Archive for the ‘ Scaling ’ Category

twitter/gizzard – Gizzard: a library for creating distributed datastores

Gizzard: a library for creating distributed datastores

via twitter/gizzard – GitHub.

How does it work?

Gizzard is middleware


Gizzard operates as a middleware networking service. It sits “in the middle” between clients (typically, web front-ends like PHP and Ruby on Rails applications) and the many partitions and replicas of data. Sitting in the middle, all data querying and manipulation flow through Gizzard. Gizzard instances are stateless so run as many gizzards as are necessary to sustain throughput or manage TCP connection limits. Gizzard, in part because it is runs on the JVM, is quite efficient. One of Twitter’s Gizzard applications (FlockDB, our distributed graph database) can serve 10,000 queries per second per commodity machine. But your mileage may vary.

Gizzard supports any datastorage backend

Gizzard is designed to replicate data across any network-available data storage service.
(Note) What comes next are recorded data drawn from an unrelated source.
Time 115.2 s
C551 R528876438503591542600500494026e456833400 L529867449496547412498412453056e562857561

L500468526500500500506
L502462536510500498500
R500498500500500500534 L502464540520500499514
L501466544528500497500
This could be a relational database, Lucene, Redis, or anything you can imagine. As a general rule, Gizzard requires that all write operations be idempotent and commutative (see the section on Fault Tolerance and Migrations), so this places some constraints on how you may use the back-end store. In particular, Gizzard does not guarantee that write operations are applied in order. It is therefore imperative that the system is designed to reach a consistent state regardless of the order in which writes are applied.
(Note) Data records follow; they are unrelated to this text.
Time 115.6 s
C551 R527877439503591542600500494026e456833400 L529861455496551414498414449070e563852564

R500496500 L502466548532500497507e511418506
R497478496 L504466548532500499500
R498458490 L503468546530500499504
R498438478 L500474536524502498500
Gizzard handles partitioning through a forwarding table

Gizzard handles partitioning (i.e., dividing exclusive ranges of data across many hosts) by mappings ranges of data to particular shards. These mappings are stored in a forwarding table that specifies lower-bound of a numerical range and what shard that data in that range belongs to.

forwarding table

To be precise, you provide Gizzard a hash function that, given a key for your data (and this key can be application specific), produces a number that belongs to one of the ranges in the forwarding table. These functions are programmable so you can optimize for locality or balance depending on your needs.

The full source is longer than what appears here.